The International Monetary Fund (IMF) has commended the Kyrgyz Republic for its strong economic performance amid global uncertainties, while urging fiscal prudence and cautious regulation of digital assets. Following a two-week mission to Bishkek led by IMF official Nikoloz Gigineishvili, the Fund issued a detailed assessment of the country’s macroeconomic outlook, highlighting both its achievements and emerging challenges.
Rapid Growth, Tamed Inflation, and Lower Debt
According to the IMF, the Kyrgyz economy has grown at an impressive 9% annually since 2022, buoyed by increased trade, capital inflows, and government-backed construction initiatives. Inflation—once surging post-Covid—has been successfully contained, while public debt dropped sharply from 64% of GDP in 2020 to approximately 36.5% in 2024.
Per capita income has nearly doubled, with unemployment and poverty levels falling significantly. However, a sizable portion of the country’s external trade activity remains unrecorded, particularly goods re-exported into the Eurasian Economic Union, which the IMF estimates at about 23% of GDP in 2024.
Adjusting for these unofficial trade flows, the IMF estimates that exports of goods and services rose by 40% last year, narrowing the actual current account deficit to around 8% of GDP, down from the reported 30.7%.
Outlook: Slower Growth Ahead, Major Investments on the Horizon
Growth is expected to cool to below 7% in 2025 and further to 5.25% over the medium term, reflecting a normalization of the re-export boom. The government is embarking on ambitious infrastructure projects, including the Kambarata-1 hydropower plant and the China-Kyrgyzstan-Uzbekistan railway, which will increase public investment and widen fiscal deficits.
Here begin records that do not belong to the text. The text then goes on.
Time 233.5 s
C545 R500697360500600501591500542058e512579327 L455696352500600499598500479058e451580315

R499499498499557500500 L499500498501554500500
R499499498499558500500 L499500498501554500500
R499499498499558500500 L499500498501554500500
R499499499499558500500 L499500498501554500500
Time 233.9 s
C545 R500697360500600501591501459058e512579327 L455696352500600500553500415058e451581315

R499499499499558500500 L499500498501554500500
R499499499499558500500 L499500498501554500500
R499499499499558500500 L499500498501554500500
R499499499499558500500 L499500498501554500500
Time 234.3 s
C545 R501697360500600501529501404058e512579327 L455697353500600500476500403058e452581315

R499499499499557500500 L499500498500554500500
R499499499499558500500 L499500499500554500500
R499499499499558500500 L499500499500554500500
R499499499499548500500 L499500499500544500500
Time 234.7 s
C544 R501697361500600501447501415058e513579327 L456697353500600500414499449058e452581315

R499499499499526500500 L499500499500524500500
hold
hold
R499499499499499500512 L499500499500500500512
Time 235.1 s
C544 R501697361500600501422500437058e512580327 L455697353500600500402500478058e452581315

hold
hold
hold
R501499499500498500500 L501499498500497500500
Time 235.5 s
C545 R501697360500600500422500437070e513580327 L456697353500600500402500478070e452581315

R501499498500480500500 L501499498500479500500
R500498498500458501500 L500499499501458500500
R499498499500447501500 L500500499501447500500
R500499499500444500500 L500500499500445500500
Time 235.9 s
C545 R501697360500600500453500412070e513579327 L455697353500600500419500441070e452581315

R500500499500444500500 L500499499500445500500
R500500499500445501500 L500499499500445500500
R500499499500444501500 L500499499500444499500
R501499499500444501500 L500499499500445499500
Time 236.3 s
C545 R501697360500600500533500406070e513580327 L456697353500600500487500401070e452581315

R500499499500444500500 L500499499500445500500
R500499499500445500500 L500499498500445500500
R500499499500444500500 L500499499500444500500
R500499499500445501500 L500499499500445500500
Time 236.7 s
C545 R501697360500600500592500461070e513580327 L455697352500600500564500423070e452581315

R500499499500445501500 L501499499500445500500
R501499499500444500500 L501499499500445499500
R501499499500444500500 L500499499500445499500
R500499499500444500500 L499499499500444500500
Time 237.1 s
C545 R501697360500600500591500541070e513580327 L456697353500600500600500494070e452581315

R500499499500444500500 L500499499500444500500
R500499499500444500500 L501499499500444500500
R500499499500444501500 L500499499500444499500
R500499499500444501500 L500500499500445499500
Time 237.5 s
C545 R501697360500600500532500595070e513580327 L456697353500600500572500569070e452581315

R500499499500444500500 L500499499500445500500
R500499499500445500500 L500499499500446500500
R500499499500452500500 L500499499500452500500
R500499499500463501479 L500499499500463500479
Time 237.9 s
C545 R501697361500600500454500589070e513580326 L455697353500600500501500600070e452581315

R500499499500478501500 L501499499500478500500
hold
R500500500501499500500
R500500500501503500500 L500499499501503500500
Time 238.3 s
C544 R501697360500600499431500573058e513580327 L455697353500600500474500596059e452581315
Despite this, the IMF believes that strong GDP growth will keep public debt under control. However, risks loom large, particularly from geopolitical shocks, including potential escalations in Western sanctions on Russia, commodity price swings, and climate-related disruptions.
Fiscal Policy: Balance to Shift into Deficit
The fiscal outlook points to a swing from a surplus (1.9% of GDP in 2024) to a deficit (3.4% in 2025), driven largely by increased capital expenditure and declining trade-related tax revenues. The IMF recommends careful spending prioritization, stronger revenue mobilization—including tax reform and better targeting of social spending—and restraint in taking on external commercial debt.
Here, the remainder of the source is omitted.